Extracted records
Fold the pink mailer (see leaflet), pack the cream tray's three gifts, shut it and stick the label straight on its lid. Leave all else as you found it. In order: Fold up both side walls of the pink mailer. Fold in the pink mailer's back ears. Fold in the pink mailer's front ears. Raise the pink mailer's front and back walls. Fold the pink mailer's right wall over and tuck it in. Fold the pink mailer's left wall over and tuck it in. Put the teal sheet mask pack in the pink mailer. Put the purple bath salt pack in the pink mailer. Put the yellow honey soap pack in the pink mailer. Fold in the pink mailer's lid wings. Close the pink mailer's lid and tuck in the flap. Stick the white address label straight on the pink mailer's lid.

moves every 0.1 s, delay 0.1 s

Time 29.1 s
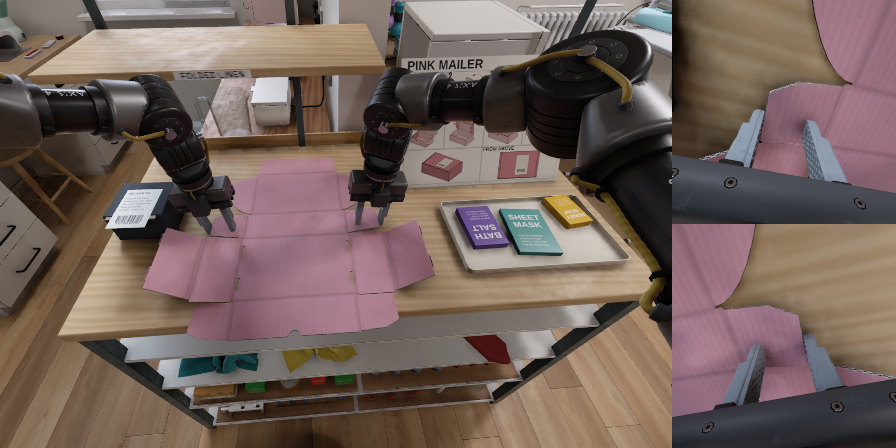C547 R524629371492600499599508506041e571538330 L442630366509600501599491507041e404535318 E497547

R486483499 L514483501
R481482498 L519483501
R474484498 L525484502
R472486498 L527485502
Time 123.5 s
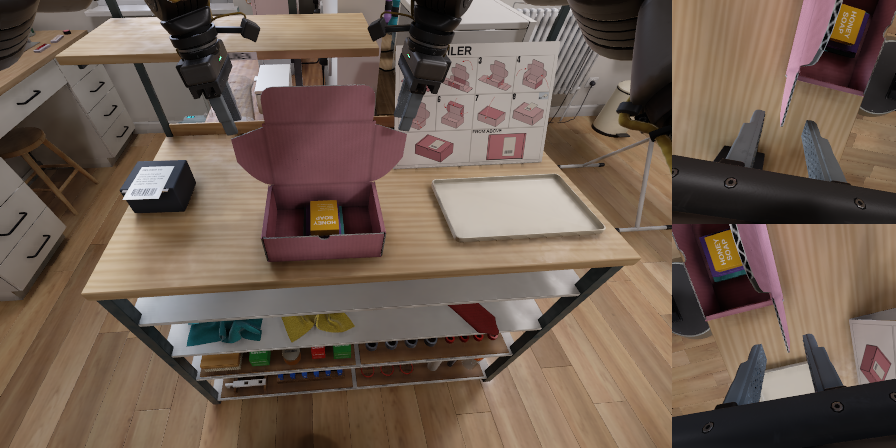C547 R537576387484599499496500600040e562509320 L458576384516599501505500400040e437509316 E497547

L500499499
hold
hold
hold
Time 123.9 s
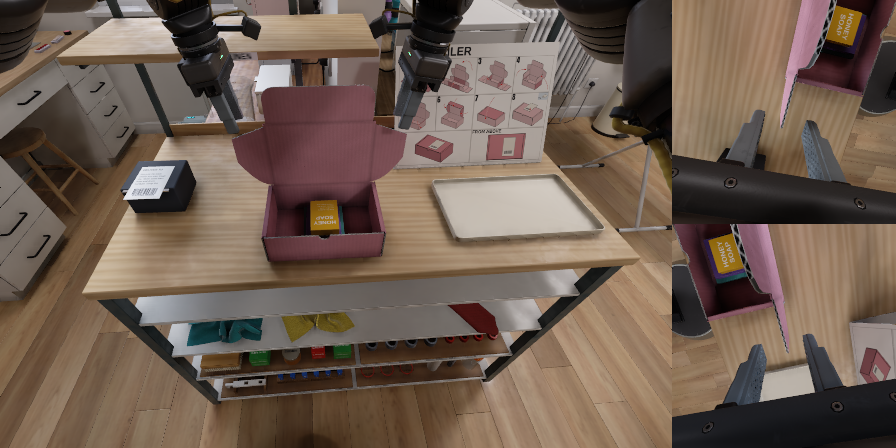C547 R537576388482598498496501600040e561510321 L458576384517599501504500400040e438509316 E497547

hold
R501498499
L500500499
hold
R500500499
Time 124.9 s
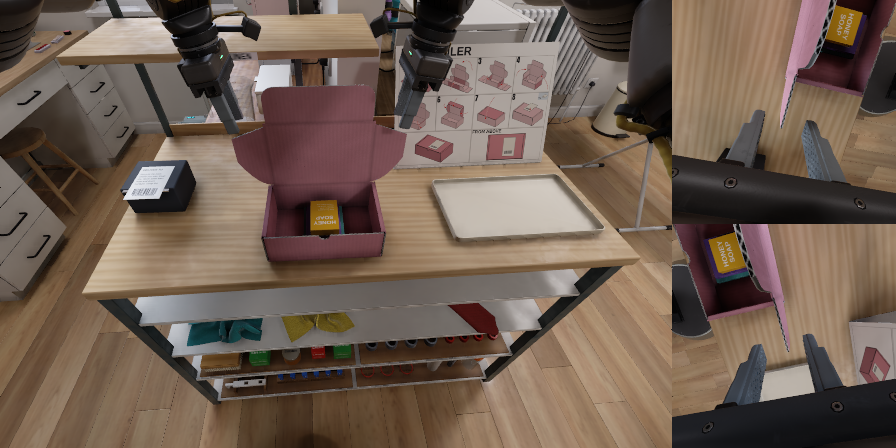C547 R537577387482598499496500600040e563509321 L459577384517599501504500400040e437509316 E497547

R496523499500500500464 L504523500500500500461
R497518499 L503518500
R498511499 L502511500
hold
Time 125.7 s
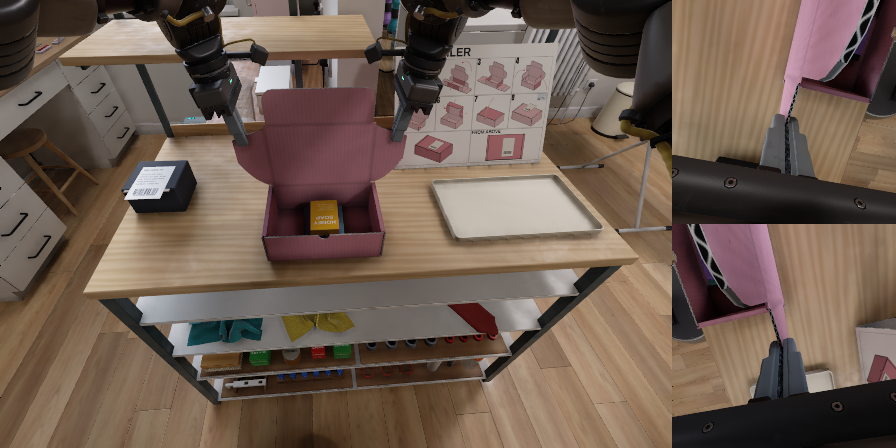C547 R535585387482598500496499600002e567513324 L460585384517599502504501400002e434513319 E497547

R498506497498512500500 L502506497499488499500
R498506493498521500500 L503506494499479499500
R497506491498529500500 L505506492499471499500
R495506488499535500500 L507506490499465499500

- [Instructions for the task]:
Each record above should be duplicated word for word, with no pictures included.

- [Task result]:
Fold the pink mailer (see leaflet), pack the cream tray's three gifts, shut it and stick the label straight on its lid. Leave all else as you found it. In order: Fold up both side walls of the pink mailer. Fold in the pink mailer's back ears. Fold in the pink mailer's front ears. Raise the pink mailer's front and back walls. Fold the pink mailer's right wall over and tuck it in. Fold the pink mailer's left wall over and tuck it in. Put the teal sheet mask pack in the pink mailer. Put the purple bath salt pack in the pink mailer. Put the yellow honey soap pack in the pink mailer. Fold in the pink mailer's lid wings. Close the pink mailer's lid and tuck in the flap. Stick the white address label straight on the pink mailer's lid.

moves every 0.1 s, delay 0.1 s

Time 29.1 s
C547 R524629371492600499599508506041e571538330 L442630366509600501599491507041e404535318 E497547

R486483499 L514483501
R481482498 L519483501
R474484498 L525484502
R472486498 L527485502
Time 123.5 s
C547 R537576387484599499496500600040e562509320 L458576384516599501505500400040e437509316 E497547

L500499499
hold
hold
hold
Time 123.9 s
C547 R537576388482598498496501600040e561510321 L458576384517599501504500400040e438509316 E497547

hold
R501498499
L500500499
hold
R500500499
Time 124.9 s
C547 R537577387482598499496500600040e563509321 L459577384517599501504500400040e437509316 E497547

R496523499500500500464 L504523500500500500461
R497518499 L503518500
R498511499 L502511500
hold
Time 125.7 s
C547 R535585387482598500496499600002e567513324 L460585384517599502504501400002e434513319 E497547

R498506497498512500500 L502506497499488499500
R498506493498521500500 L503506494499479499500
R497506491498529500500 L505506492499471499500
R495506488499535500500 L507506490499465499500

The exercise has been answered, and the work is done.